Before he died Ieyasu Tokugawa, the founder of the Tokugawa Shogunate, requested that a simple shrine be built for him so that he could serve as a guardian kami for the Japanese nation. The shrine was eventually built by his grandson Iemitsu, the third Tokugawa Shogun, but it was anything but simple. Most Shinto shrines are unpretentious, even austere. This is the most ornate Shinto shrine in Japan.
Ieyasu is still revered because he brought an end to a long series of bloody civil wars and began a period of peace an prosperity that lasted more than 250 years.
At the entrance to every Shinto shrine there is a torii that marks the beginning of sacred space. Everyone who enters is supposed to pass under this gate to purify their souls.
Behind the torii is a Buddhist-style gate with guardian figures.
Inside this gate is a courtyard with elaborately decorated buildings.
A miko addresses a group of visitors.
On the Sacred Stables there is a famous carving of the Three Wise Monkeys.
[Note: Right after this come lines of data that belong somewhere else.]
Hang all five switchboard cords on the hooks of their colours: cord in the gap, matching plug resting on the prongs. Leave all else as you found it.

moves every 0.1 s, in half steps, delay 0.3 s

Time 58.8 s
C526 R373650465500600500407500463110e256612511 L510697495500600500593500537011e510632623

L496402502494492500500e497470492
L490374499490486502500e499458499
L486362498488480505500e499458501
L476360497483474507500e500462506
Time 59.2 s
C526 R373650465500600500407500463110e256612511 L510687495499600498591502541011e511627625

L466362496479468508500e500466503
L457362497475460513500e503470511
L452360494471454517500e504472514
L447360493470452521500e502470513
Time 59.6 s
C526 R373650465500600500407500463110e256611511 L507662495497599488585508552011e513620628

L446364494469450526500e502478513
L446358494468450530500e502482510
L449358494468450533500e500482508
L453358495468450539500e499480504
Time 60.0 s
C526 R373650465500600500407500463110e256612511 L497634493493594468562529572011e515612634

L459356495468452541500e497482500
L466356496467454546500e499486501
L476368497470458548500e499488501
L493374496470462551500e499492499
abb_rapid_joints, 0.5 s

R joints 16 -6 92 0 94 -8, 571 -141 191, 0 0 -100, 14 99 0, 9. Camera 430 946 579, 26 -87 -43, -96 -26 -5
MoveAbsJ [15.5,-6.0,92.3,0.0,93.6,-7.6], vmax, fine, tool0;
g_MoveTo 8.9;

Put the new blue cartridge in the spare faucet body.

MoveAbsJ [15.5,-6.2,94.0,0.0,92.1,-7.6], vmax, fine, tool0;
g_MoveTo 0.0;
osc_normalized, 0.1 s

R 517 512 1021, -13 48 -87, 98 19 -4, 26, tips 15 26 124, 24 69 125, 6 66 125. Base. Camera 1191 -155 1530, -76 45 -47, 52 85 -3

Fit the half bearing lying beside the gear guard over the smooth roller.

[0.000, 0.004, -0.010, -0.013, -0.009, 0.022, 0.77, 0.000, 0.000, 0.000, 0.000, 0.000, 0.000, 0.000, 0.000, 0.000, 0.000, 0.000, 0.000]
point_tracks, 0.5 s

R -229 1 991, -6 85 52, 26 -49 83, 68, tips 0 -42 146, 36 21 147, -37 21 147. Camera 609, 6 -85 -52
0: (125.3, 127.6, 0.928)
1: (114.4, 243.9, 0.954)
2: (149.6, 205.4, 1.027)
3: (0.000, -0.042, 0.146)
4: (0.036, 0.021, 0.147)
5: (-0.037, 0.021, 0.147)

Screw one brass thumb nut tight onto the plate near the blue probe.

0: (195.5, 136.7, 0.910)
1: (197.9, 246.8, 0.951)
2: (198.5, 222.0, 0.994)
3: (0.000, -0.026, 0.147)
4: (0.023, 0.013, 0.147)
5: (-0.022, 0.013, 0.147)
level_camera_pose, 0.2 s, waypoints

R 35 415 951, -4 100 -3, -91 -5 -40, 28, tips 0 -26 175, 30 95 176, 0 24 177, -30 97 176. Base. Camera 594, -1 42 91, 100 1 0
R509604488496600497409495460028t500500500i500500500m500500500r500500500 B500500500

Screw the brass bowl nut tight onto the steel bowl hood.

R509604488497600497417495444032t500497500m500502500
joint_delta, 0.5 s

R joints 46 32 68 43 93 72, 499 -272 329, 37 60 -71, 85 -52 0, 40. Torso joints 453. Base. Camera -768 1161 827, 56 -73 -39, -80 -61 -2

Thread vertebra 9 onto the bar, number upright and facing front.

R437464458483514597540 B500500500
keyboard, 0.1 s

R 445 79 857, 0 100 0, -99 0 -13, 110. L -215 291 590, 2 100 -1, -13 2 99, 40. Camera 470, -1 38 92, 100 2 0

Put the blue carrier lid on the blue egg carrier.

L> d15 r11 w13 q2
But this is only the outer courtyard. Before the inner part of the shrine there is another torii, emblazoned with the three-leaf crest of the Tokugawa clan.
Next we come to the famous Yomeimon or “twilight gate”, so-called because anyone of sufficient artistic sensitivity should want to stay there and admire it until the sun sets.
You can’t really see it in the picture, but the left-most pillar has its pattern carved upside down. It was important that the gate not be absolutely perfect, because a civilization that has achieved perfection has nowhere to go but down.
Inside is an inner courtyard.
And an innermost shrine building, inside of which no photos are allowed. (The inside is comparatively spare and functional.)
Right next door is the smaller and much older Futarasan Shrine, founded by Shodoshonin to honor the spirits of the three largest local mountains.
It is customary for shrines to display the barrels of sake donated by local brewers.